Grade IV: Total absence of the ear or anotia.

Microtia occasionally can occur for different reasons

Importantly, parents could not have inadvertently caused the microtia nor have been able to prevent the condition. Therefore, parents should not feel ‘guilty’ and should focus on a beautiful baby rather than an ear.

Exposure

One very infrequent known reason for microtia comes from environmental exposure.

Extremely rarely, an unusual medicine taken during pregnancy can cause changes in the formation of structures in an embryo.

A mother would usually know about such rare medicines. For example, Accutane™ which is a very high dose of vitamin A for very severe acne, can cause microtia – yet that medicine is prescribed rarely and the recipient (mother) would have needed to sign special consent forms before such a prescription would even have been given. Thalidomide have the same results.

NOTE: Regular prescription medicines such as antibiotics and routine vitamins are not felt to cause ear malformations. Other environmental exposures such as diet, household agents or lifestyle do not seem to play an obvious role either. Maternal health conditions are typically not associated with microtia, although diabetes might have a relationship that as yet is unclear.

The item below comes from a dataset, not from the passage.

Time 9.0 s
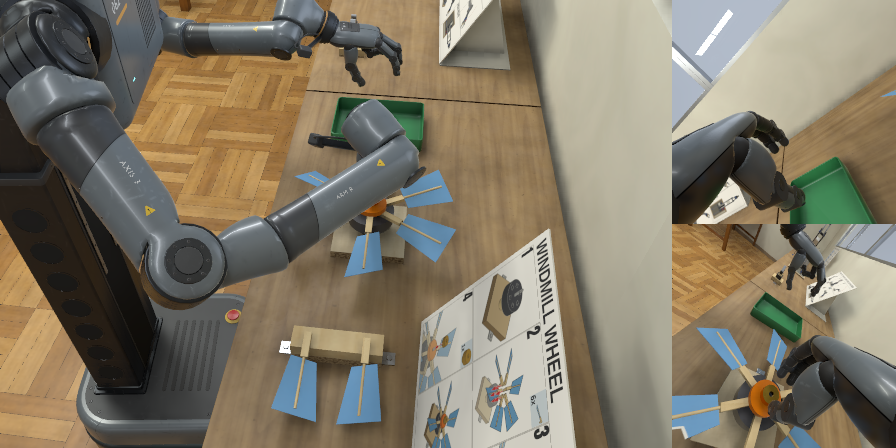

Another reason for microtia to occur is genetic

Sometimes the genetics are clear-cut such as with Treacher Collins Syndrome, a dominantly inherited condition, which involves both ears and facial structures. At other times, a gene is inferred as a possible cause. For example, a child might have an obvious microtia and the family will later learn that a distant relative had a minor ear issue such as a preauricular skin tag (a tag in front of the ear). Rarely, and more obviously demonstrating an inherited pattern, several family members will have microtia. Additionally, some ethnic groups have a higher or lower incidence of microtia which does not prove, yet suggests, a genetic population predisposition.

Atresia/Aural Atresia

Atresia is absence or underdevelopment of the ear canal and middle ear structures. Microtia is almost always accompanied by atresia because the outer ear and the middle ear develop around the same time during fetal development. Some microtia patients have what appears at first look to be a normal canal, but many of them end in a blind pouch, no connection into middle ear.

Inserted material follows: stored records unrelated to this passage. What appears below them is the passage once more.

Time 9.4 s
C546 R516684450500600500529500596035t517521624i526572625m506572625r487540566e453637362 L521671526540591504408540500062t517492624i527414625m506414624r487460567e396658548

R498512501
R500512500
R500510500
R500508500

Some patients have small ear canals, but their middle ear may be normal, and as a result their hearing can be normal, or they may have an underdeveloped middle ear resulting in significant conductive hearing loss. Sensorineural function is usually normal, as the cochlea and neural elements of hearing are unaffected.

Important aspects

Microtia and Atresia occurs in 1 out of every 5,000 births, but can be affected regionally.
Ears are 85% fully grown by six years of age.
The right ear is more commonly affected by Microtia.
Microtia and Atresia typically occurs more often in males.
Microtia and Atresia is more common in the Asian, Native American, Ecuadorian, and Latino/Hispanic ethnicities, but is least commonly found in African Americans.
Microtia and Atresia can occur independently on its own, or it can be associated with other syndromes such as Treacher Collins, Nager Syndrome, Branchio Oto Renal Syndrome, and Goldenhar Syndrome.
Microtia and Atresia can an affect either the left or right ear (unilaterally) or both ears (bilaterally).
For most patients, Microtia seems to be “idiopathic.” Therefore, we do not know at this time what causes the condition.